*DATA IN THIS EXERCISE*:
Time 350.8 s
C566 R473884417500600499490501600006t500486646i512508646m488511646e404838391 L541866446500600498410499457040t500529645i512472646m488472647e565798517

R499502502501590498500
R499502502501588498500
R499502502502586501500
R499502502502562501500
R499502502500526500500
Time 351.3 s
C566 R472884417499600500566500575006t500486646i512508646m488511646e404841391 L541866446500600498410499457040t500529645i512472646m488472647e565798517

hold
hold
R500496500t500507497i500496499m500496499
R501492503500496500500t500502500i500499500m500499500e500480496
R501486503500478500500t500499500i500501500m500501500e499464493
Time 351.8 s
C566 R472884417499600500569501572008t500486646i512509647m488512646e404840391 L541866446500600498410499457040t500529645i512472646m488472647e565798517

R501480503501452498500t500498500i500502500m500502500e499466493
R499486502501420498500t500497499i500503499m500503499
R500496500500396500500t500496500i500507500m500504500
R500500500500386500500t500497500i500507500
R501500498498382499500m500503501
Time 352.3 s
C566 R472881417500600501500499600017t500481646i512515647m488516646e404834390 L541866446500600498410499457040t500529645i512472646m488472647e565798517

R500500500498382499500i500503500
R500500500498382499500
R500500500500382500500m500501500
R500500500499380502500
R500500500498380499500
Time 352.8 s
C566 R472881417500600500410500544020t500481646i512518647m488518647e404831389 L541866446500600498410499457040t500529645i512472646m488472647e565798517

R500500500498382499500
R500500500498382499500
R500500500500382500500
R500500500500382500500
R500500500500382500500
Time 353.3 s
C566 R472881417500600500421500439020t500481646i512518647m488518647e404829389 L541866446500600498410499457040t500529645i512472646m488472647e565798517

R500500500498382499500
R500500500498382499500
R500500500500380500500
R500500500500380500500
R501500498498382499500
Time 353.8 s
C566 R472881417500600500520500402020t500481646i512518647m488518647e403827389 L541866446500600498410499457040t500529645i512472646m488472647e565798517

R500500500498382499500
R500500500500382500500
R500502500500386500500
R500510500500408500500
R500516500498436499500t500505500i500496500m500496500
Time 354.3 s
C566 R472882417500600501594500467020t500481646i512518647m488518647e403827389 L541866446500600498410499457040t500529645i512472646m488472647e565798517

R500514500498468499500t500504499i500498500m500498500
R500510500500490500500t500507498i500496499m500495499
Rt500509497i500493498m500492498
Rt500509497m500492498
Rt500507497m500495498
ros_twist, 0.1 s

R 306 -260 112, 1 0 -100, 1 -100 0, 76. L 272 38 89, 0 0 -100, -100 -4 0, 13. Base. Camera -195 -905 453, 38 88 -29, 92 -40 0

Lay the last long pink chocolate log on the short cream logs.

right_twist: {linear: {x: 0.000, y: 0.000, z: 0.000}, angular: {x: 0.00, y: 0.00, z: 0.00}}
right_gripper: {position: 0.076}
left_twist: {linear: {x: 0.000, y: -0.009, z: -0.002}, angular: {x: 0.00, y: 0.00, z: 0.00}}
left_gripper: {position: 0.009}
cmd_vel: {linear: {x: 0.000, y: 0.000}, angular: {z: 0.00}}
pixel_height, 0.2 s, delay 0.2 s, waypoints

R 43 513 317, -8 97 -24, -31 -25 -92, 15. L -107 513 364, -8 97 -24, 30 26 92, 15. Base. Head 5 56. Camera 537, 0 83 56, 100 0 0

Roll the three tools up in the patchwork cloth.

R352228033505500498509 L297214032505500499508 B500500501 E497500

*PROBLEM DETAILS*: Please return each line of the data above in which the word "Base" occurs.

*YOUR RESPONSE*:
R 306 -260 112, 1 0 -100, 1 -100 0, 76. L 272 38 89, 0 0 -100, -100 -4 0, 13. Base. Camera -195 -905 453, 38 88 -29, 92 -40 0
R 43 513 317, -8 97 -24, -31 -25 -92, 15. L -107 513 364, -8 97 -24, 30 26 92, 15. Base. Head 5 56. Camera 537, 0 83 56, 100 0 0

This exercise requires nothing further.